5. What are you distributing / selling / providing?

Every business provides SOMETHING: either a product, or a service. When TVI Express says in its own FAQ that you do NOT need to sell anything, the only thing they have to sell is itself, which is just another word for recruiting. And that, makes it a pyramid scheme, according to the FTC.

And why would a company says that you would become an online distributor of travel, but then tell you that you don't need to sell anything, and be compensated solely for recruiting (i.e. cycling the matrix)?

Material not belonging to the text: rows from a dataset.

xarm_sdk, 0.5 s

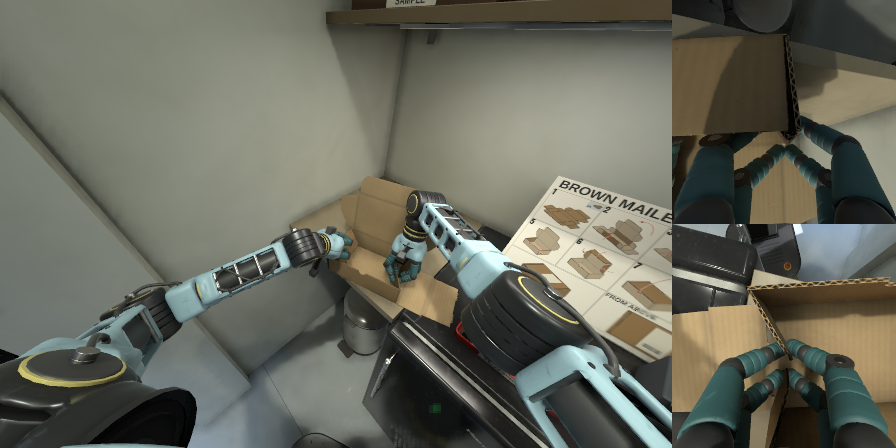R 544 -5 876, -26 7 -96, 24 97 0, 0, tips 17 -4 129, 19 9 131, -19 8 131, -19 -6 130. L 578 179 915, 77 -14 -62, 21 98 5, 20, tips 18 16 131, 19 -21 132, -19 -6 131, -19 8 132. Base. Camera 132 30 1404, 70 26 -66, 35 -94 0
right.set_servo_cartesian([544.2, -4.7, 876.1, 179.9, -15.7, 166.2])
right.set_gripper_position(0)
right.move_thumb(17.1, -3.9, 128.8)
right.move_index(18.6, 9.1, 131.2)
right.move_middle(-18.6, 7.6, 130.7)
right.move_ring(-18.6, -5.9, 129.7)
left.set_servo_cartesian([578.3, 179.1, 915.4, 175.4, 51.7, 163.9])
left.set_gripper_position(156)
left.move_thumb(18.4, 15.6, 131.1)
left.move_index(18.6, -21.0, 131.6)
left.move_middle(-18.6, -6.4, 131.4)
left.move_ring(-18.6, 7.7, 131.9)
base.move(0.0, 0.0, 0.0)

6. Why are so many TVI Express members spreading false information and using bogus arguments?

Just read the TVI recruiting sites out there, and it's soon clear that most of them have NO IDEA what they're talking about. They're just repeating the stuff on the company website, and many even posted information that are simply bogus. One presented a bogus example of a Ponzi scheme, another presented some completely unrelated info, a third presented a bogus definition of pyramid scheme. Some members even resorted to making up business relationships using weasel words like "third-party relationships" or "associated with". Why? Are they in self-denial? Or are they lying to their readers?

A bigger question: are you expected to lie as well after you join, just to score more recruits? 


7. Why are the compensation package details so fuzzy?

Read the TVI Express website itself. How are you getting paid? Please, find it. You'd think that's important information, right? Apparently not. That link is actually hidden very well. And even then, the only thing defined is you can make $10000 by cycling out of two matrices (of 15 people each). There's some mumbling about "residual income" (never defined, though in a different FAQ there's something about "commission", no idea if it is the same thing), something about a "power pool" based on sales revenue (again, never defined), and something about bonuses involving yachts, vacations, luxury cars, and so on. Again, no details. Why? Wouldn't you want people to know right away HOW they can get all that stuff?

Also, the payment details gets very fuzzy. If you search on the Internet, you'll see that cycling out of the first board is $250 (in your eWallet, not cash), and $250 eVoucher (which you then sell to a new recruit). If you cycle out of the second board, you originally get $10000 + $5000 in eVouchers. However, the mention of that extra $5000 evoucher is now GONE from TVI Express website. (It can be found on some recruiter websites though, and often, people just say you get paid $15000, when in fact, you don't, and you have to sell the eVouchers to 20 people to get that $5000)


So, there you go. Seven questions you should ask yourself before you join TVI Express. They not only hinge on TVI's credibility and legitimacy, it also affects you as a participant. Remember, it's YOUR money, and do you really get paid what they claim? If you willingly participate in a fraud, and to perpetuate it by recruiting more people, you can be held responsible as well.